This week on the 322nd episode of Absolute AppSec, Ken Johnson (@cktricky) and Seth Law (@sethlaw) examine critical vulnerabilities, changing security standards, and adaptive defense mechanisms. The core analytical segment of this episode surrounds the Megalodon breach, a campaign that has compromised over 5,000 GitHub repositories. As a way of countering these types of automated supply chain threats, Seth and Ken then praise NPM’s newly released staged package publishing pipelines, which mandate two-factor authentication from human maintainers before releasing packages pushed by automated CI/CD workflows. Finally, Seth and Ken review the emergence of AI-powered honeypots. To find this episode, go to https://www.youtube.com/@AbsoluteAppSec/streams, or find us wherever you get your podcasts.
“The new kind of world that we’re moving into more and more needs to be autonomous and […] auto-protected, auto-defended. That’s just kind of becoming table stakes for the new world that we’re […] living in where this stuff just […] happens so frequently.”
The high-profile Megalodon breach is classified as a direct poisoned-pipeline execution attack. Thread actors did not exploit a novel zero-day vulnerability inherent to the GitHub platform itself, despite sensationalized media reports suggesting otherwise. Instead, malicious actors harvested legitimate developer credentials using widespread infostealer malware. They used these stolen credentials to push base64-encoded malicious payloads directly into GitHub Actions YAML files. When the continuous integration and CI/CD pipelines executed these poisoned files, the automated environment exfiltrated sensitive repository tokens and SSH keys. Seth and Ken’s take was that a major weakness facilitating this widespread compromise was a lack of basic repository governance, noting that strict pull-request flows combined with robust branch protection rules would have vastly minimized the attack’s viability by preventing direct commits to default branches.

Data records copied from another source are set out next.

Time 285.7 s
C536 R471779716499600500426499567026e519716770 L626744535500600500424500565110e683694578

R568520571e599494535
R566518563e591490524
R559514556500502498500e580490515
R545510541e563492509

The threat research firm Hudson Rock confirmed a direct match between the compromised GitHub accounts and known credentials sitting in illicit infostealer databases. This highly advanced malware significantly lowers the barrier to entry for low-tier threat actors, enabling rapid, automated exploitation across a massive blast radius. In response to these systemic supply chain vulnerabilities, Seth and Ken evaluate a major defensive update introduced by the NPM registry known as “staged publishing,” designed precisely to alter automated, non-interactive CI/CD workflows that automatically push code to production. Under this new paradigm, when a compromised pipeline attempts to publish an updated package, the code is redirected into a visible staging pipeline rather than going live instantly. To finalize the release, a human maintainer must actively prove their presence and validate the deployment via multi-factor authentication (MFA). Seth and Ken look favorably on this mechanism, concluding that while it will inevitably attract targeted social engineering attacks against project maintainers, it introduces a vital layer of friction that will significantly slow down the automated velocity of supply-chain poisoning.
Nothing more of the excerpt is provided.